- Lester in 1938
- Born: Dorothy Gertrude Day April 7, 1915 New York City, U.S.
- Died: May 7, 2001 (aged 86) Beverly Hills, California, U.S.
- Occupation: Actress
- Years active: 1937–1942
- Spouses: ; Steven Stanford ​ ​(m. 1945; div. 1946)​ ; Jack Bernhard ​ ​(m. 1947; died 1997)​

= Vicki Lester =

American actress (1915–2001)

Vicki Lester (born Dorothy Gertrude Day; April 7, 1915 - May 7, 2001) was an American actress.

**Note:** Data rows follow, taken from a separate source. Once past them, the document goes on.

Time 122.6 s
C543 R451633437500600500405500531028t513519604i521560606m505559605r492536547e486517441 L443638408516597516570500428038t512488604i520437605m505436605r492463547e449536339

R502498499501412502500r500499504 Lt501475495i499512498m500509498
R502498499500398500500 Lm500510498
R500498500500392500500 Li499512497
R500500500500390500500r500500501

She is best known for appearing in Sky Giant (1938), The Mad Miss Manton (1938) and The Lone Rider and the Bandit (1942).

==Biography==
Born Dorothy Day, Lester took her stage name from Janet Gaynor's character in A Star Is Born (1937). The name change was suggested by Mervyn LeRoy and approved by David Selznick. Alas, she never made the grade as a 'star' in her own right.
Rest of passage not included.